Should you find yourself craving gin in the vicinity of the Spanish Steps and Trevi Fountain, pop into Hotel Adriano’s casual lobby bar, with its selection of more than 80 varieties. Styled as Italy’s sole ‘gin only’ bar, The Gin Corner offers probably the greatest range of juniperinfused spirits anywhere. Even the most ardent ginthusiast is likely to discover something new.

CHORUS CAFÉ, Via della Conciliazione 4

To the east of Vatican City, close to Castel Sant’Angelo, lies another smart drinkery. On the second floor of the beautiful art deco ‘Auditorium Conciliazione’, this former Vatican choir room is a sophisticated marble and glass cocktail lounge. Tended by celebrated mixologist, Massimo D'Addezio, Chorus Café’s menu is James Bond-inspired, with a range of homegrown martinis and inventive concoctions.

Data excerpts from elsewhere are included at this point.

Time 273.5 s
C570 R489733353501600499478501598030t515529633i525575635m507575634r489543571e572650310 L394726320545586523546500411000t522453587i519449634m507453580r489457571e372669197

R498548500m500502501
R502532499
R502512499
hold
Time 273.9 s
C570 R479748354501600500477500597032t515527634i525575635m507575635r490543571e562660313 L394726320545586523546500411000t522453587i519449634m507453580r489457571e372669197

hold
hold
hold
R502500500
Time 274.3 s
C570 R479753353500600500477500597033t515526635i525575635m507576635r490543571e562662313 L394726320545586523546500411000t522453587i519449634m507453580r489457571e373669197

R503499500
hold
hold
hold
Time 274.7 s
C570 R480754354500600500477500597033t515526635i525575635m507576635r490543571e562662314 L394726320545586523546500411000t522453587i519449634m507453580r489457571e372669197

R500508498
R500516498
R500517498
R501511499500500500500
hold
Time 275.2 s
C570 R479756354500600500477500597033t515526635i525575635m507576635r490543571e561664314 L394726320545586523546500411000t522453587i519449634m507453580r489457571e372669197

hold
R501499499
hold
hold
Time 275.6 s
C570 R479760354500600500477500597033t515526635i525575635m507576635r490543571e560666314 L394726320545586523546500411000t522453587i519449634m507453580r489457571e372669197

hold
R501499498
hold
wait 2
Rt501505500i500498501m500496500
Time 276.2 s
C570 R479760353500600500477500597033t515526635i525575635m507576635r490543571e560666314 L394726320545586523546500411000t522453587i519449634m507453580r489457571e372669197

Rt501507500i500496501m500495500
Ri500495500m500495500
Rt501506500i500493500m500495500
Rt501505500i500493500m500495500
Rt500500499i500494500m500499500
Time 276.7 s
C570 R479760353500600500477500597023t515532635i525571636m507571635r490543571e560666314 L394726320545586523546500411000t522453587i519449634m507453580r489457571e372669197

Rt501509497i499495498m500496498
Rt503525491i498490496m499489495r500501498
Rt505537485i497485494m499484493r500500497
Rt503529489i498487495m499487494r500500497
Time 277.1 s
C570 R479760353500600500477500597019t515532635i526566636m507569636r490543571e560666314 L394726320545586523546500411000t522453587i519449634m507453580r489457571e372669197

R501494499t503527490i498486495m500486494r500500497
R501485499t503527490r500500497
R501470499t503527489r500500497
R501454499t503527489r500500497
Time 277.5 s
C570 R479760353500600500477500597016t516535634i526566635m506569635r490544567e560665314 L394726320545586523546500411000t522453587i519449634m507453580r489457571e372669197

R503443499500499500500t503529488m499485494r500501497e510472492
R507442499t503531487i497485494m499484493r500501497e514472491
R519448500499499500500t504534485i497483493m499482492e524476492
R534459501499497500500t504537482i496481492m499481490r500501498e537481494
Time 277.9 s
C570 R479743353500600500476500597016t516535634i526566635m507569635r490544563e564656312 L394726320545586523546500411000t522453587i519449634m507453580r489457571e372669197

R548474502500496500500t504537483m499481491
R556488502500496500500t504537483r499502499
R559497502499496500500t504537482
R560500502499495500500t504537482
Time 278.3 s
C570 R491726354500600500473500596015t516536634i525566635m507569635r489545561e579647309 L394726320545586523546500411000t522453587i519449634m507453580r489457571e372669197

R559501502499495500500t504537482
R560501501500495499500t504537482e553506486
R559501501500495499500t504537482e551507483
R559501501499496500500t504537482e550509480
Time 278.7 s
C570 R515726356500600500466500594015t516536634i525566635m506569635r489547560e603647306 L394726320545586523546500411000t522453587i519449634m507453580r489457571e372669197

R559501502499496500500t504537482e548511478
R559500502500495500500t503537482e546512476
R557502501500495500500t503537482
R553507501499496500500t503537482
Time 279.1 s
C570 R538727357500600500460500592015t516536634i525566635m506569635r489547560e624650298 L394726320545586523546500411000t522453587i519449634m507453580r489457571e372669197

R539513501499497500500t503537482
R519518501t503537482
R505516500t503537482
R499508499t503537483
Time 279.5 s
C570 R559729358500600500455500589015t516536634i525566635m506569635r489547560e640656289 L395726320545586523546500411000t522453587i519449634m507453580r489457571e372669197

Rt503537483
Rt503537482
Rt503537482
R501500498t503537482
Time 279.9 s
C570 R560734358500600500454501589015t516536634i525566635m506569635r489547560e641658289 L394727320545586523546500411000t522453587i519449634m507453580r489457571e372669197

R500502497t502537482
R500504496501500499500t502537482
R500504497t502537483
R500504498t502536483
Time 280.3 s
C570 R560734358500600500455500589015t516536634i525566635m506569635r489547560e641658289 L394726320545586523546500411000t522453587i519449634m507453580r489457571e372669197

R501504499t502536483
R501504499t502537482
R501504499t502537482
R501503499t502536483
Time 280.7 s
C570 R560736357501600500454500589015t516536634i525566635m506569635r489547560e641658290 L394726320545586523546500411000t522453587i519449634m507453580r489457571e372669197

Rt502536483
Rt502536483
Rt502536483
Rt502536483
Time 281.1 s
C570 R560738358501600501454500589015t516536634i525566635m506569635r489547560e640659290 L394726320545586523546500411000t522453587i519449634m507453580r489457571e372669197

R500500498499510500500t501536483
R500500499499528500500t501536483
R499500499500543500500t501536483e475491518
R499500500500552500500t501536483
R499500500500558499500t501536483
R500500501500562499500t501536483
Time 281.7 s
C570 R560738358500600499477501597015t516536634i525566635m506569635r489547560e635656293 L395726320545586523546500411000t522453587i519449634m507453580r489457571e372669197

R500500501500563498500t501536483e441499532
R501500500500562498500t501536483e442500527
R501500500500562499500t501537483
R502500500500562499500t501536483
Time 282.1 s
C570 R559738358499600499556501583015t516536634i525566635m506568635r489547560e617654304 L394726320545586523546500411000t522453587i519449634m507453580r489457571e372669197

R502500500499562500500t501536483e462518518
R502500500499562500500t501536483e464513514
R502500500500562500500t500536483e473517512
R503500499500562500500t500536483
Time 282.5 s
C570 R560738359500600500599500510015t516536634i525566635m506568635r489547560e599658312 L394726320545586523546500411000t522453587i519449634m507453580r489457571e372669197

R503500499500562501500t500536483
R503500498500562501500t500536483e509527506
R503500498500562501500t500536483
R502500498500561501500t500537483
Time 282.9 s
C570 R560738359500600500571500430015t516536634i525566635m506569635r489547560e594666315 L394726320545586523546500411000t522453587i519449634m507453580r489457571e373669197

ZUMA, Via della Fontanella di Borghese 48

To indulge a passion for couture with cocktails, this Japanese-themed rooftop bar on Palazzo Fendi, the fashion label’s flagship store, might be just the place. This swanky bar and restaurant is another of Rome’s current hotspots to see and be seen, with a rooftop overlooking the city. Perhaps offering less variety in cocktails than its contemporaries listed here, Zuma’s excellent Asian cuisine is another draw, though service can be inconsistent.

ENOTECA BULZONI, Viale dei Parioli 36

If it’s the grape you crave, the place to head for is this newly revamped wine emporium that first opened its doors in 1929. Bulzoni started as a modest wine and oil shop, but run today by the third family generation, it’s like a wonderland for oenophiles. Surrounded by over a thousand different wines displayed wallto-wall, tables are dotted around for tasting, drinking and buying, guided by two brothers who really know their onions.

Wines are categorised by method, as Moderno, Vini Come Una Volta and Vini Estremi, produced entirely organically and in a dedicated tasting room all of their own. To sustain the ‘tasting’, sustenance comes in the form of tapas, pintxos and a grand selection of locally-sourced meats and cheeses, though larger plates are available too. If you’re looking to re-stock the galley or the cellar at home, Bulzoni ship throughout Europe, and doubtless your yacht agent can arrange for delivery on-board.